I'd be interested in hearing how TablePartition compares to the Parquet format, which has been getting a lot of attention recently.

Personally as far as performance goes, I remember once being surprised that Shark row counting query completed much faster than the equivalent Spark, even after I had both sitting in memory.  This was a select count(*) from TABLE on a cached table in Spark vs a val rdd = sc.textFile(...).cache; rdd.count; in Shark.  I attributed it to the column-oriented format at the time but didn't dig any deeper.

On Wed, Jan 29, 2014 at 11:22 PM, Christopher Nguyen <> wrote:
Hi Chen, it's certainly correct to say it is hard to make an apple-to-apple comparison in terms of being able to assume that there is an implementation-equivalent for any given Shark query, in "Spark only".

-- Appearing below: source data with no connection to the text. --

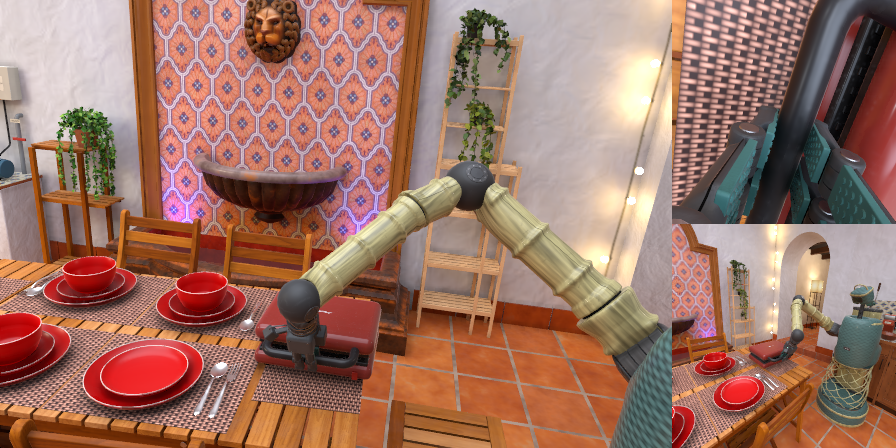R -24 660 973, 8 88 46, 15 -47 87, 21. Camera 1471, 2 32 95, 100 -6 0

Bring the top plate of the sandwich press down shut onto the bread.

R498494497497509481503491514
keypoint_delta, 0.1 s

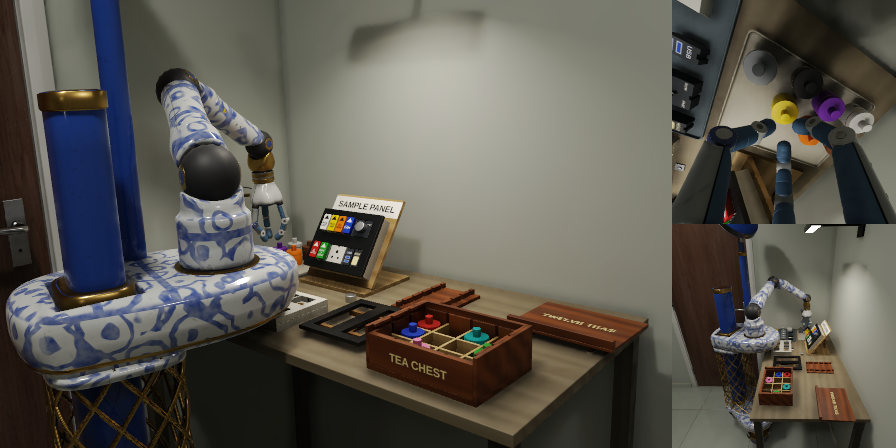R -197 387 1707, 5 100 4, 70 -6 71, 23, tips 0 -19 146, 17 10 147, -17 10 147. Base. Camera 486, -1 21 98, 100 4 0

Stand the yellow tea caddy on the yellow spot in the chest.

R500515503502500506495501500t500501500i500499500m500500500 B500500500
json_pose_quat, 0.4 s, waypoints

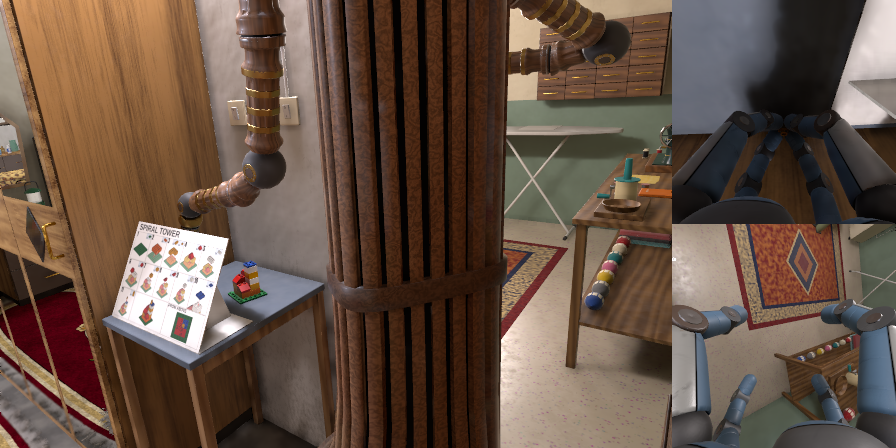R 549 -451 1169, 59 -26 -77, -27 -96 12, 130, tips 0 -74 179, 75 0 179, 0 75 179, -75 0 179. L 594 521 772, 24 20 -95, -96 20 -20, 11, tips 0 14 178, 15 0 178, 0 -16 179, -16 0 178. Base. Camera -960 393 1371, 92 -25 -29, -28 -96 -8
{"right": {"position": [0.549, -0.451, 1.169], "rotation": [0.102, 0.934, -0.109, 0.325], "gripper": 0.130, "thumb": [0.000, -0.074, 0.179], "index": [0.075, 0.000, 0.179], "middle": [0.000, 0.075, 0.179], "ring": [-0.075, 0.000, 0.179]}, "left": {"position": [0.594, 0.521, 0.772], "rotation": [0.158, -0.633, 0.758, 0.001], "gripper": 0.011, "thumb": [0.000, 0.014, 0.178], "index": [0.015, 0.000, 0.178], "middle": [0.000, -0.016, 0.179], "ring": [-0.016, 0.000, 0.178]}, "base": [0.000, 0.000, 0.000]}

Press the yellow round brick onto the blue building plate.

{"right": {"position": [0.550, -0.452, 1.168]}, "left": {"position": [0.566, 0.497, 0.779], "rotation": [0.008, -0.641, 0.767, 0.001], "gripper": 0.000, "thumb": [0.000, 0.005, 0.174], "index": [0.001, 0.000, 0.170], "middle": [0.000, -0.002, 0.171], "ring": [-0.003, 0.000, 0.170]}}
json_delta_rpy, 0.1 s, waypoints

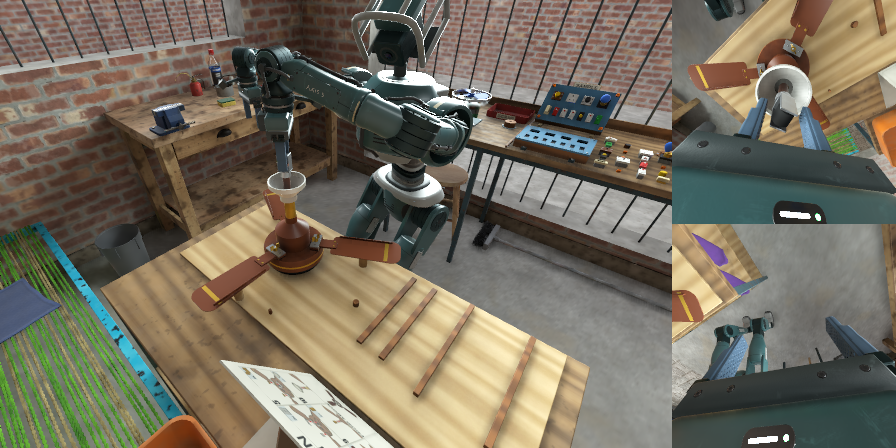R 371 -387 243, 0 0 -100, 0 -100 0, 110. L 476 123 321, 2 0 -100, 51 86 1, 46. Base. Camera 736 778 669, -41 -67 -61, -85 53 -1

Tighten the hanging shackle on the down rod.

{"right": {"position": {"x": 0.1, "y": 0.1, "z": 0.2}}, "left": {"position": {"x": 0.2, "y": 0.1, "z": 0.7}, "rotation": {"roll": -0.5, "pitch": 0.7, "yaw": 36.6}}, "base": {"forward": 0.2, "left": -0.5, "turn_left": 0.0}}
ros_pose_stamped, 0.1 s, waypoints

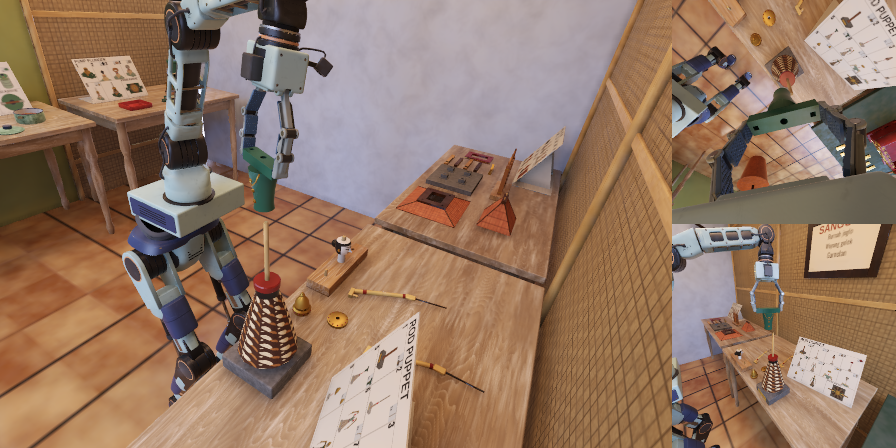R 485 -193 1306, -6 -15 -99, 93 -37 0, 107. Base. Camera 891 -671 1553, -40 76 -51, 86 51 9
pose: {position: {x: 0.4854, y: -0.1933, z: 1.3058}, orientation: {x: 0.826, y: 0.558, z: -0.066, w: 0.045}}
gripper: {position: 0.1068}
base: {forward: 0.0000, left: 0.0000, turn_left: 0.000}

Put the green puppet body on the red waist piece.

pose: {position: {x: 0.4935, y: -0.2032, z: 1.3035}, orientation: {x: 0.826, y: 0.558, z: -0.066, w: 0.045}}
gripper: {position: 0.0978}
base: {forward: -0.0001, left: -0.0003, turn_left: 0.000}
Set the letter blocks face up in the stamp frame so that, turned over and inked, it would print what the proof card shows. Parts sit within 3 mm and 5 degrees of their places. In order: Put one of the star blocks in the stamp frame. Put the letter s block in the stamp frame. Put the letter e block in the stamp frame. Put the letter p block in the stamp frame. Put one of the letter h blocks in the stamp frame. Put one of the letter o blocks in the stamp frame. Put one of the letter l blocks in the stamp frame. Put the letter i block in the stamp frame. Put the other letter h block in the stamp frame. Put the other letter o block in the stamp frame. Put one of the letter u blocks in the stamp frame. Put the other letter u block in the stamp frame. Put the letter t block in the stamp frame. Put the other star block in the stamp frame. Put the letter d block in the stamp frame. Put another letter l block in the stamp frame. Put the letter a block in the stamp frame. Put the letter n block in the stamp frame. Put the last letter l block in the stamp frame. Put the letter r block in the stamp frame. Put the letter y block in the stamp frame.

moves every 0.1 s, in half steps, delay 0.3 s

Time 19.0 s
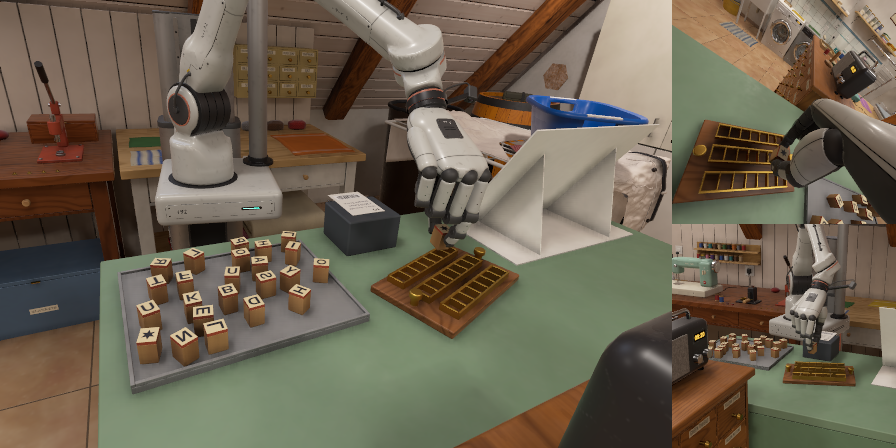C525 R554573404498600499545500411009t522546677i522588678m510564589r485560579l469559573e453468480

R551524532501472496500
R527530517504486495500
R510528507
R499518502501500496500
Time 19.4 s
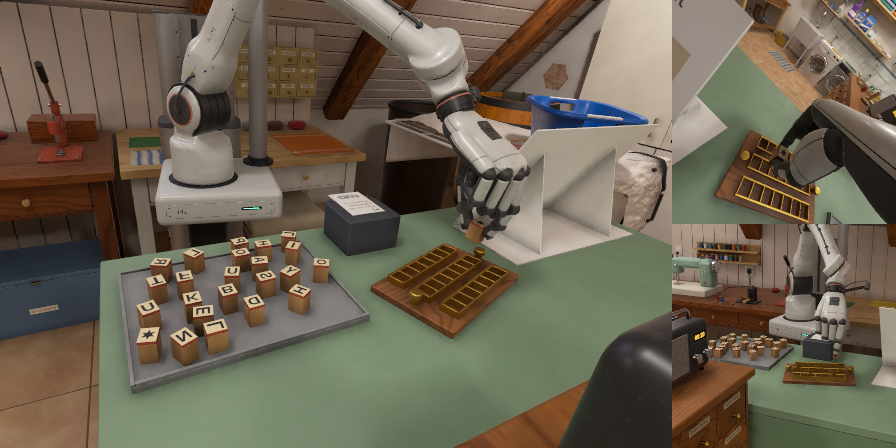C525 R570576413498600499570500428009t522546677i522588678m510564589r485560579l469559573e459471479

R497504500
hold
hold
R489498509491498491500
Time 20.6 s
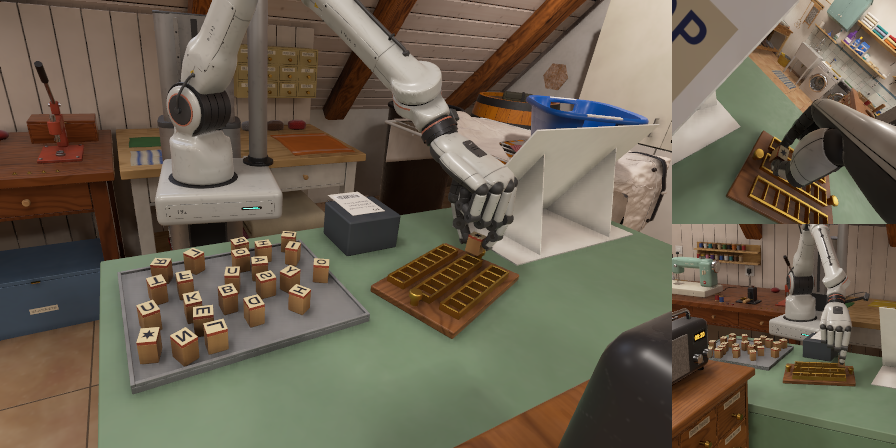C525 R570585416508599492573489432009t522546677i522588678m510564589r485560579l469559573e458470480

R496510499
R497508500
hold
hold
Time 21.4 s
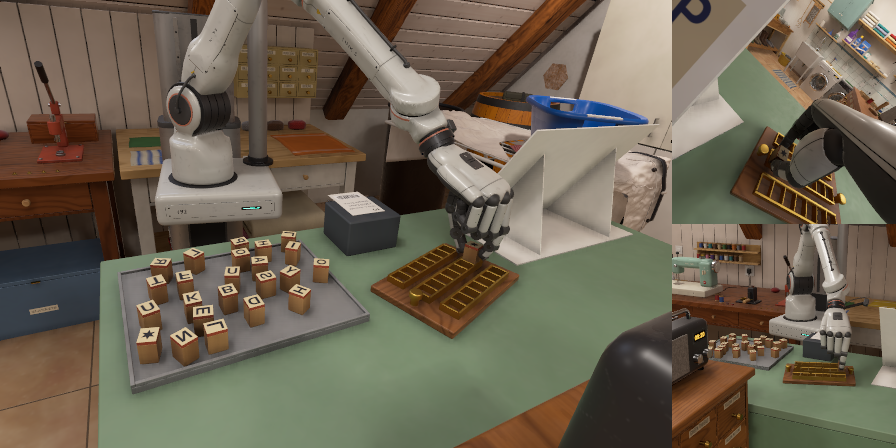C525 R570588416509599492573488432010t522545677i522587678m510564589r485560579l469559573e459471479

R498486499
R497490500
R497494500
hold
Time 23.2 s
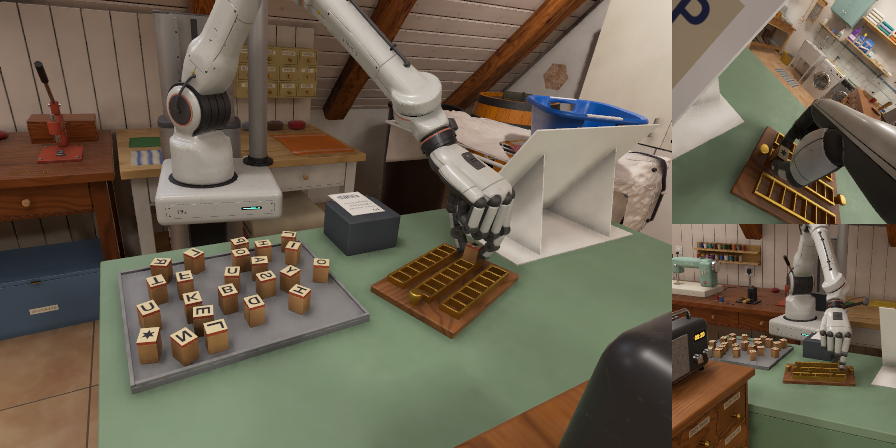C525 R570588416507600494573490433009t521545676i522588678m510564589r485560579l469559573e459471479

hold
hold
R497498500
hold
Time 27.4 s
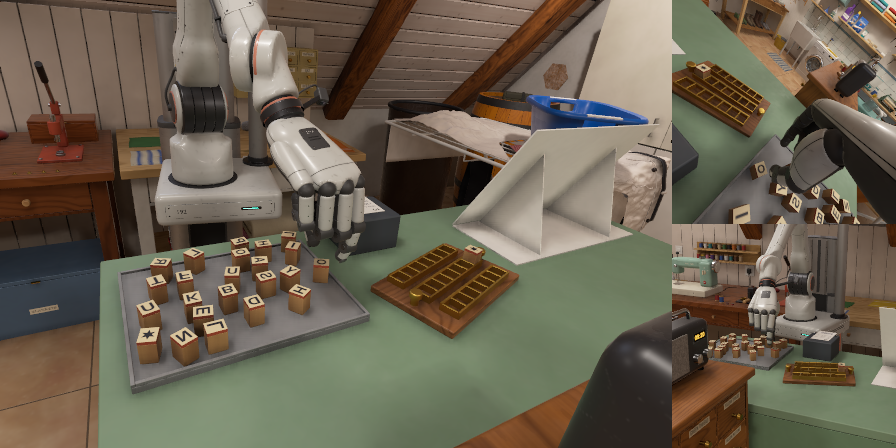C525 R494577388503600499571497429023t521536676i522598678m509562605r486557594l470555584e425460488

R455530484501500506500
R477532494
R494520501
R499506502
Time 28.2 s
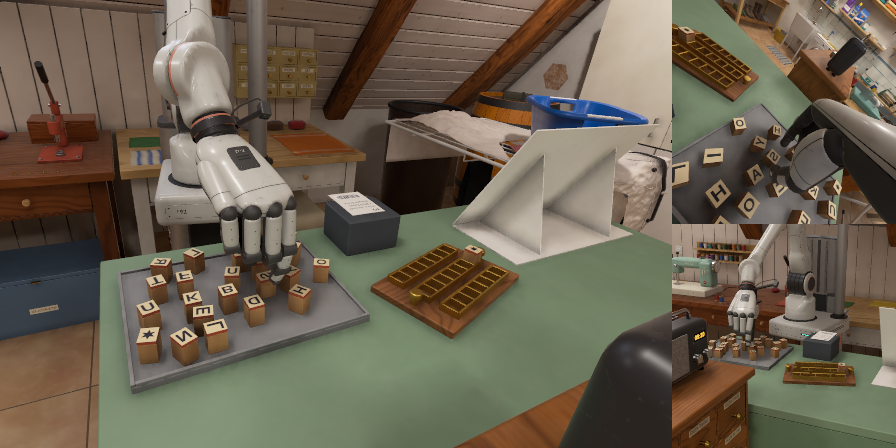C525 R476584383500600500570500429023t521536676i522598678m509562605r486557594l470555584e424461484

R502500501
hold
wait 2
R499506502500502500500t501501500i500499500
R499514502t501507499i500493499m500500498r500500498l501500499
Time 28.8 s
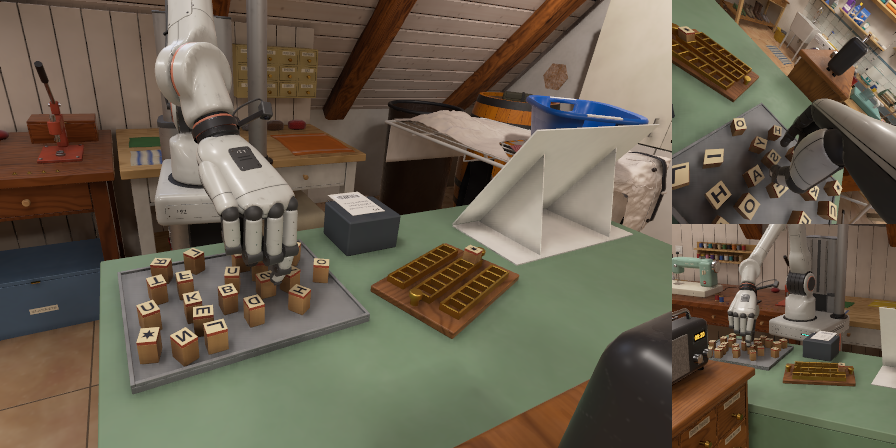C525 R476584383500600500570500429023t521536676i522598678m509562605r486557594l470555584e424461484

That said, I think the results of your comparisons could still be a valuable reference. There are scenarios where perhaps someone wants to consider the trade-offs between implementing some ETL operation with Shark or with only Spark. Some sense of performance/cost difference would be helpful in making that decision.

Christopher T. Nguyen
Co-founder & CEO, Adatao

On Wed, Jan 29, 2014 at 11:10 PM, Chen Jin <> wrote:
Hi Christopher,

Thanks a lot for taking time to explain some details under Shark's
hood. It is probably very hard to make an apple-to-apple comparison
between Shark and Spark since they might be suitable for different
types of tasks. From what you have explained, is it OK to think Shark
is better off for SQL-like tasks, while Spark is more for iterative
machine learning algorithms?



On Wed, Jan 29, 2014 at 8:59 PM, Christopher Nguyen <> wrote:
> Chen, interesting comparisons you're trying to make. It would be great to
> share this somewhere when you're done.
> Some suggestions of non-obvious things to consider:
> In general there are any number of differences between Shark and some
> "equivalent" Spark implementation of the same query.
> Shark isn't necessarily what we may think of as "let's see which lines of
> code accomplish the same thing in Spark". Its current implementation is
> based on Hive which has its own query planning, optimization, and execution.
> Shark's code has some of its own tricks. You can use "EXPLAIN" to see
> Shark's execution plan, and compare to your Spark approach.
> Further Shark has its own memory storage format, e.g., typed-column-oriented
> RDD[TablePartition], that can make it more memory-efficient, and help
> execute many column aggregation queries a lot faster than the row-oriented
> RDD[Array[String]] you may be using.
> In short, Shark does a number of things that are smarter and more optimized
> for SQL queries than a straightforward Spark RDD implementation of the same.
> --
> Christopher T. Nguyen
> Co-founder & CEO, Adatao
> On Wed, Jan 29, 2014 at 8:10 PM, Chen Jin <> wrote:
>> Hi All,
>> has given a nice benchmark
>> report. I am trying to reproduce the same set of queries in the
>> spark-shell so that we can understand more about shark and spark and
>> their performance on EC2.
>> As for the Aggregation Query when X=8,  Shark-disk takes 210 seconds
>> and Shark-mem takes 111 seconds. However, when I materialize the
>> results to the disk, spark-shell takes more than 5 minutes
>> (reduceByKey is used in the shell for aggregation) . Further, if I
>> cache uservisits RDD, since the dataset is way too big, the
>> performance deteriorates quite a lot.
>> Can anybody shed some light on why there is a more than 2x difference
>> between shark-disk and spark-shell-disk and how to cache data in spark
>> correctly such that we can achieve comparable performance as
>> shark-mem?
>> Thank you very much,
>> -chen